A-label definition (was: IDN test TLDs)

Sat Jun 21 02:02:37 CEST 2008

I'll skip the various issues related to A-label definition
that John addressed, but... Frank Ellermann stated:

>     ... I also don't see why the
>     U-label is limited to a "standard Unicode encoding
>     form", that would mean "can be SCSU, but not BOCU,
>     UTF-7, UTF-1, GB 18030, etc.".  IMO the question of
>     encoding forms misses some points, maybe we should
>     simply rename U-label to I-label:
> 
>     "I" as in I18N, IDNAbis, IRI is intuitive and KISS.

First of all, a standard Unicode Character Encoding Form could
be UTF-8, UTF-16, or UTF-32, but *not* SCSU, which is
not a Unicode Character Encoding Form at all, by Unicode Standard
definitions. (I realized that SCSU is a registered charset,
but that is an entirely different thing.)

draft-ietf-idnabis-rationale-00.txt states that:

  * A "U-label" is an IDNA-valid string of Unicode characters,
    expressed in a standard Unicode Encoding Form, normally
    UTF-8 in an Internet transmission context...

I assume the 2nd part is obvious in this discussion (i.e.
why UTF-8, rather than UTF-16 or UTF-32).

The reason why it should be a standard Unicode Encoding Form
can be seen from the proposed protocol definition:

draft-ietf-idnabis-protocol-01.txt requires that:

  Some system routine, or a localized front-end to the IDNA
  process, ensures that the proposed label is a Unicode string.
  That string MUST be in Unicode Normalization Form C.

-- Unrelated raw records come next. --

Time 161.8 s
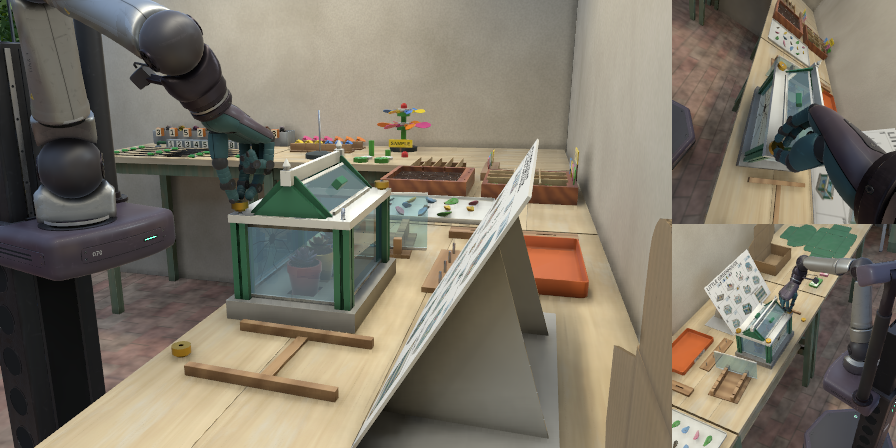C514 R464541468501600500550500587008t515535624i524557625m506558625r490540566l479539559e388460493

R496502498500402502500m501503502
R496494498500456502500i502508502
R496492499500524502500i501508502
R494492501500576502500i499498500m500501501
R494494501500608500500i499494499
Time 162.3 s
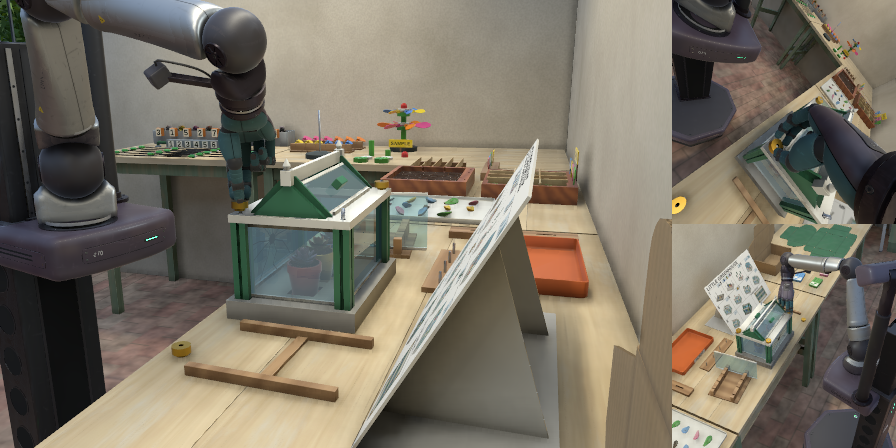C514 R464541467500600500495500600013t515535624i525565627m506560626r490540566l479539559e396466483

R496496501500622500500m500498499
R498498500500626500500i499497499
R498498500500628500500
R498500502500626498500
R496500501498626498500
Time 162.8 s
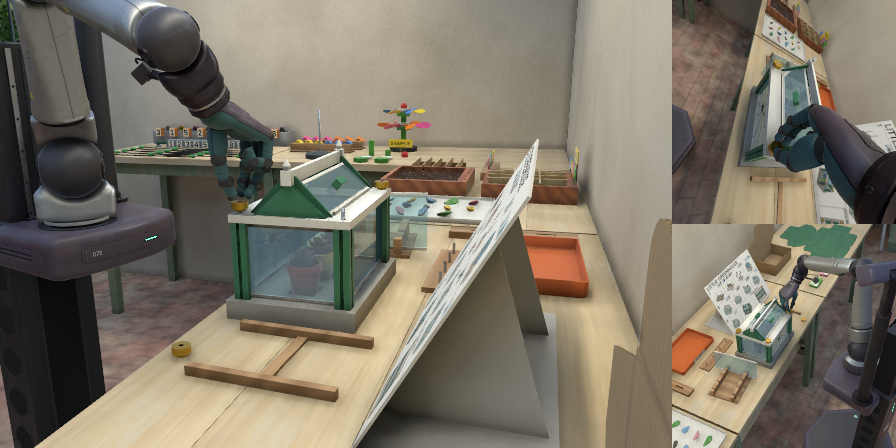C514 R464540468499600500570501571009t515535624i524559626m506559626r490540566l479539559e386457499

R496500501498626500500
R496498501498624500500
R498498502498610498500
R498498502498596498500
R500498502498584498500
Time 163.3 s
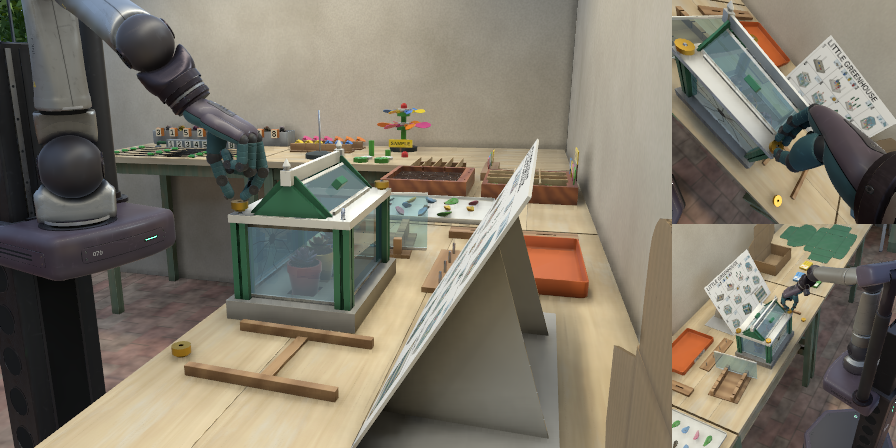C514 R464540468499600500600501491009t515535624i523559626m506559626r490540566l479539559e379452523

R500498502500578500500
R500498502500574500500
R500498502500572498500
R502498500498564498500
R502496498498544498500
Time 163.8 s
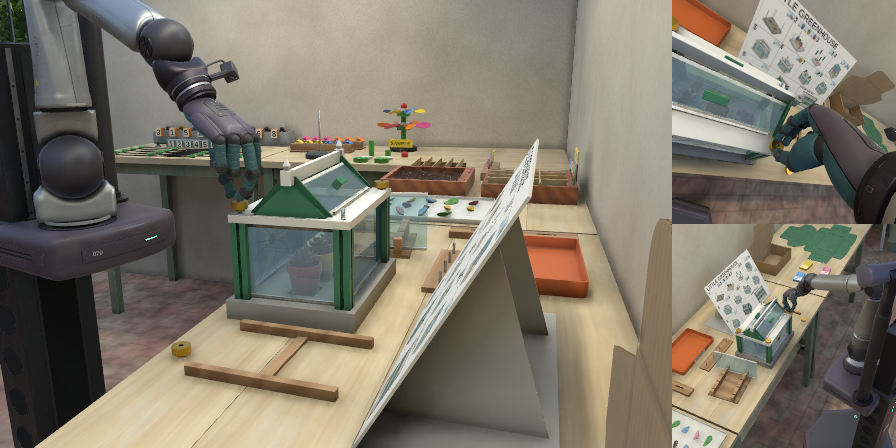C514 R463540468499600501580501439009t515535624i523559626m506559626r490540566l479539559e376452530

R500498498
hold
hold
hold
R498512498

Unicode text content compressed by the SCSU algorithm
is a sequence of bytes that is neither a Unicode string nor
in Normalization Form C. And it could be put in NFC only
by first extracting it from the compressed form into one
of the 3 Unicode Character Encoding Forms, and then
normalizing it by the UAX #15 algorithm -- which works on
Unicode strings (in standard Encoding Forms).

--Ken